Budget: Around $150,000 (test), national budget TBD
Media: DRTV
Form: 60-, 120-second spots
Agency: In Clover Marketing LLC, Los Angeles
Herbalife International Inc. has returned to television after a 10-year absence. An initial two-week reintroduction launched June 9 in six test markets was valued by company representatives at $75,000.
On July 7, the firm expanded from six to 10 markets and bought a second, comparable schedule for its 60- and 120-second spots. The health and beauty products company will evaluate whether to expand the effort nationally by the end of the summer.
The campaign consists of two spots with English and Spanish versions. One promotes Total Control, a dietary supplement. The other offers free samples for several products, and is designed to generate prospects for Herbalife’s million-person network of distributors, roughly 25% of which are based in the United States.
Why has the Los Angeles firm chosen to go back into television now? One reason is that the recent focus on American obesity has created a more receptive market, said Elisabeth Charles, senior vice president for global corporate marketing.
Additionally, the company’s new CEO, Michael O. Johnson, joined Herbalife from the Walt Disney Corp. in April.
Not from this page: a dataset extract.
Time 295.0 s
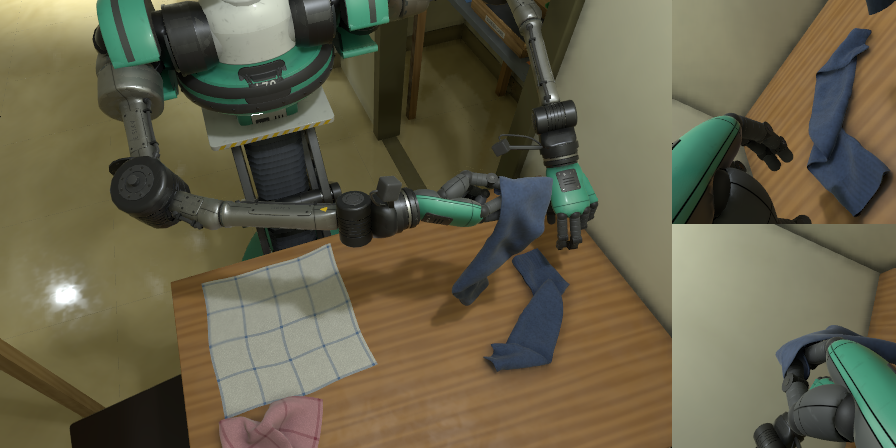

While serving as president of Walt Disney International, Johnson had a firm belief in the power of television, Charles said.
Not only hadn’t the company done any direct response television in recent years, it also hadn’t run any corporate advertising whatsoever, according to Charles. Instead, Herbalife relied on direct mail, telephone directory advertising and fliers created and issued by its sales force.
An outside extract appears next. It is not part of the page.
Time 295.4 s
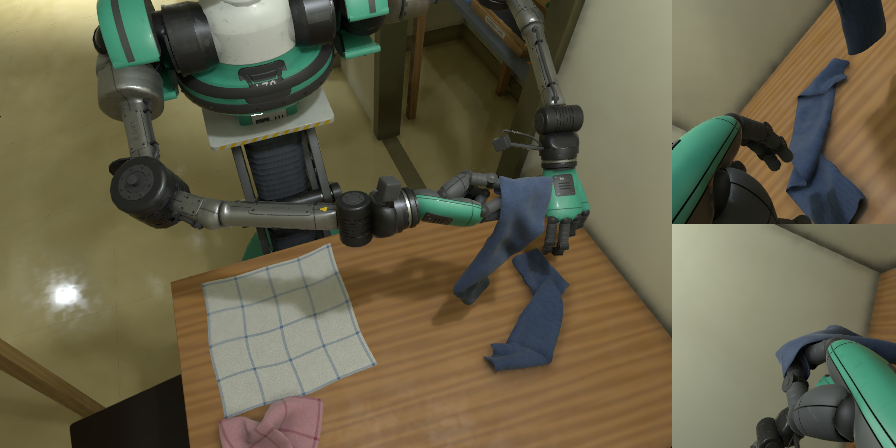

The new TV test was conducted entirely within local broadcast stations, but plans call for the expanded schedule to include broadcast cable and national outlets. While the buy was limited, it was enough to give Herbalife a sense of what worked and what didn’t.
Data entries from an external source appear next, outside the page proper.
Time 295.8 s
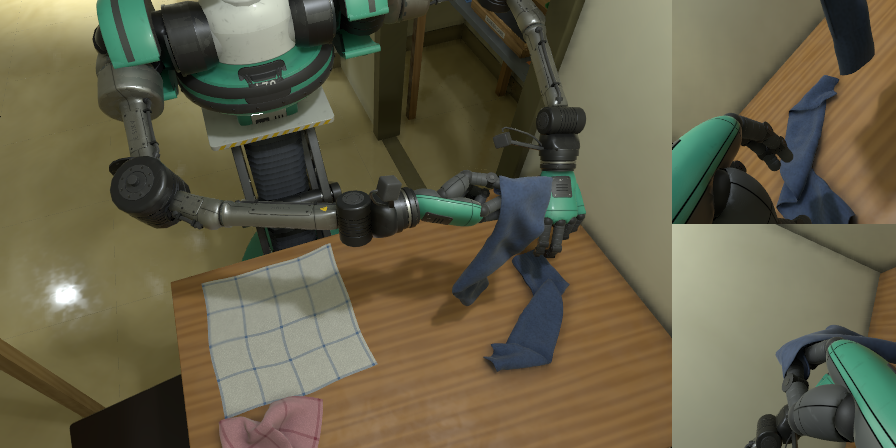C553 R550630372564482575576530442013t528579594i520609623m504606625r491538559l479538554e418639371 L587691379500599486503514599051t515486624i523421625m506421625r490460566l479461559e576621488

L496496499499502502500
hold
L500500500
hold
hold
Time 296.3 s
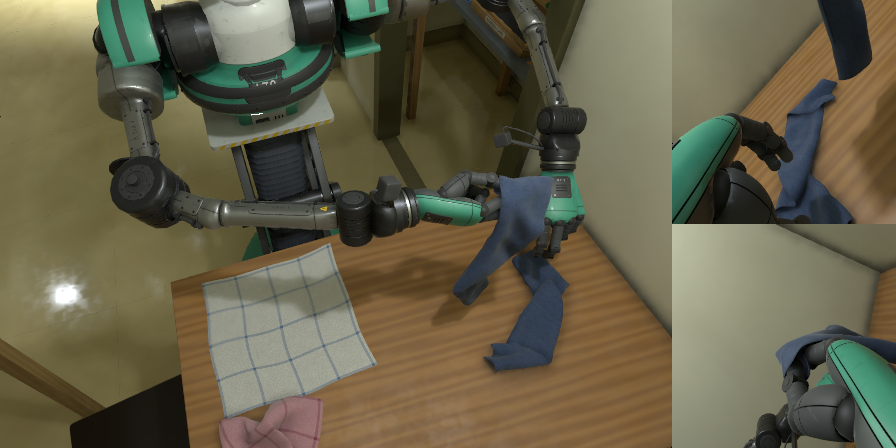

“We made sure that our buy was enough that we could read it, but not enough that we were spending millions of dollars,” Charles said.
Charles added that the initial test run generated several thousand inquiries, and that while the company had not hit an ideal goal of $3 per lead, it was well on the way to reducing its cost to that level. But the real proof of the campaign’s success will be in the conversion rate. At deadline, Herbalife was still working on that analysis.
Given that two-thirds of its customers are women, the firm will continue buying time on female-oriented shows. The tests showed that the ads pulled well regardless of their time slot.
Herbalife doesn’t see the spots as competing with its agents. The ads offer a mixture of image advertising and lead generation. They do feature an 800 number, but they urge viewers to contact their local distributor.
Distributors have the option of purchasing marketing materials that have the same feel as the television ads, as well as the ability to give out the same sampler kits the ads offer.
The Spanish-language ads are more than just dubbed copies of the English spots: They feature testimonials from Hispanic customers. The bilingual strategy is likely to become a permanent part of Herbalife’s marketing arsenal.
“The Spanish ads have had a tremendous response,” Charles said, adding that she made sure the back-end operations such as the call center were prepared to handle Spanish-speaking consumers.
Charles noted one difference between the responses to the Hispanic ads and the Anglo spots: The ads offering several product samples pulled considerably better among English-speaking prospects, whereas Hispanics responded equally well to the spot offering a magazine and one product sample.